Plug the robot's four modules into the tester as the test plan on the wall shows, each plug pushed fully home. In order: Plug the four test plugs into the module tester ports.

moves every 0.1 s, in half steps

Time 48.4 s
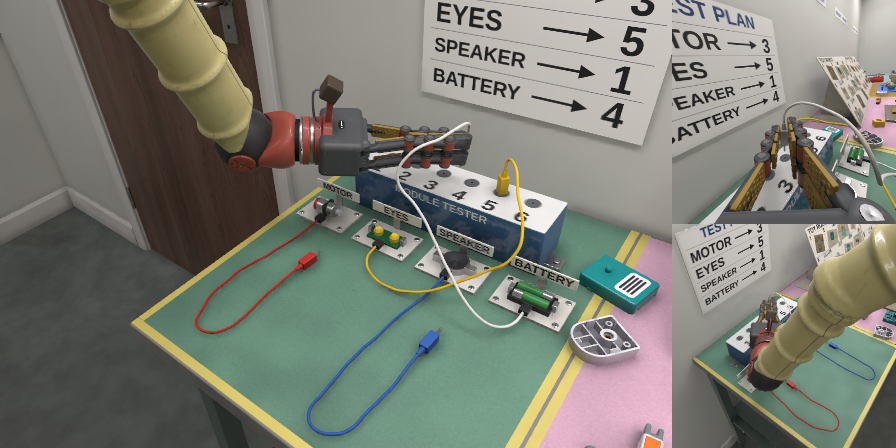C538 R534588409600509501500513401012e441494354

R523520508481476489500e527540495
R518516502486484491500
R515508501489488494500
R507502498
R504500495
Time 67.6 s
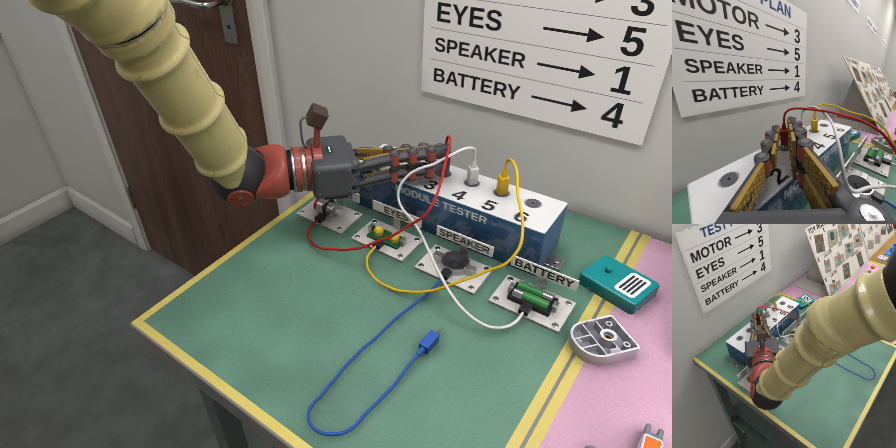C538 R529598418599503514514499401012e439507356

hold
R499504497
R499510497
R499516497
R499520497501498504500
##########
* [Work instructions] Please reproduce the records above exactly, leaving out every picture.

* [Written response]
Plug the robot's four modules into the tester as the test plan on the wall shows, each plug pushed fully home. In order: Plug the four test plugs into the module tester ports.

moves every 0.1 s, in half steps

Time 48.4 s
C538 R534588409600509501500513401012e441494354

R523520508481476489500e527540495
R518516502486484491500
R515508501489488494500
R507502498
R504500495
Time 67.6 s
C538 R529598418599503514514499401012e439507356

hold
R499504497
R499510497
R499516497
R499520497501498504500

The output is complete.